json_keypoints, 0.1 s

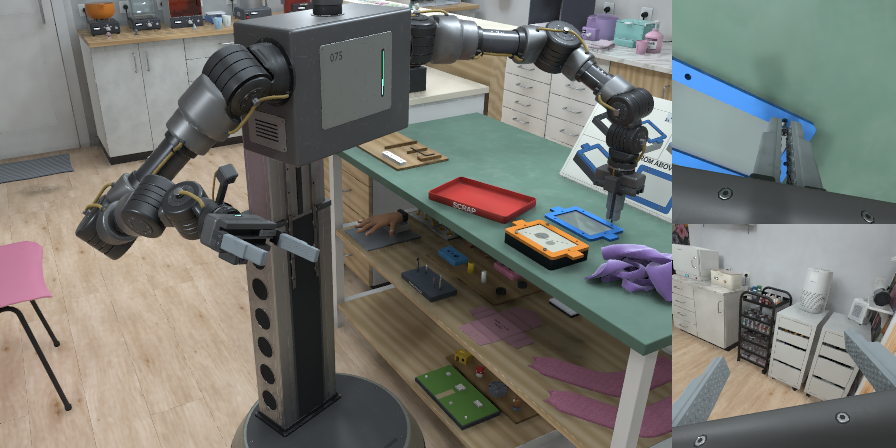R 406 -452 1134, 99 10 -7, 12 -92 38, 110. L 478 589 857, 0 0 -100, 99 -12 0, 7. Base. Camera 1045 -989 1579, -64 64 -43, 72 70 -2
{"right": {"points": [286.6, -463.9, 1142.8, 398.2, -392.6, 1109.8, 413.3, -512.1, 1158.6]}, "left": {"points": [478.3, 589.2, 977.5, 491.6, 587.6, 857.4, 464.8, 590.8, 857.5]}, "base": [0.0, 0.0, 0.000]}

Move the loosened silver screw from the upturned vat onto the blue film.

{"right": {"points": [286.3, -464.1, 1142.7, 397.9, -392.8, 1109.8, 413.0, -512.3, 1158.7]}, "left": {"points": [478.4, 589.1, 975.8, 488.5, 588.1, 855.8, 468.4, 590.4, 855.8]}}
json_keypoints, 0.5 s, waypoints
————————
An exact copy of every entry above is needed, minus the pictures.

json_keypoints, 0.1 s

R 406 -452 1134, 99 10 -7, 12 -92 38, 110. L 478 589 857, 0 0 -100, 99 -12 0, 7. Base. Camera 1045 -989 1579, -64 64 -43, 72 70 -2
{"right": {"points": [286.6, -463.9, 1142.8, 398.2, -392.6, 1109.8, 413.3, -512.1, 1158.6]}, "left": {"points": [478.3, 589.2, 977.5, 491.6, 587.6, 857.4, 464.8, 590.8, 857.5]}, "base": [0.0, 0.0, 0.000]}

Move the loosened silver screw from the upturned vat onto the blue film.

{"right": {"points": [286.3, -464.1, 1142.7, 397.9, -392.8, 1109.8, 413.0, -512.3, 1158.7]}, "left": {"points": [478.4, 589.1, 975.8, 488.5, 588.1, 855.8, 468.4, 590.4, 855.8]}}
json_keypoints, 0.5 s, waypoints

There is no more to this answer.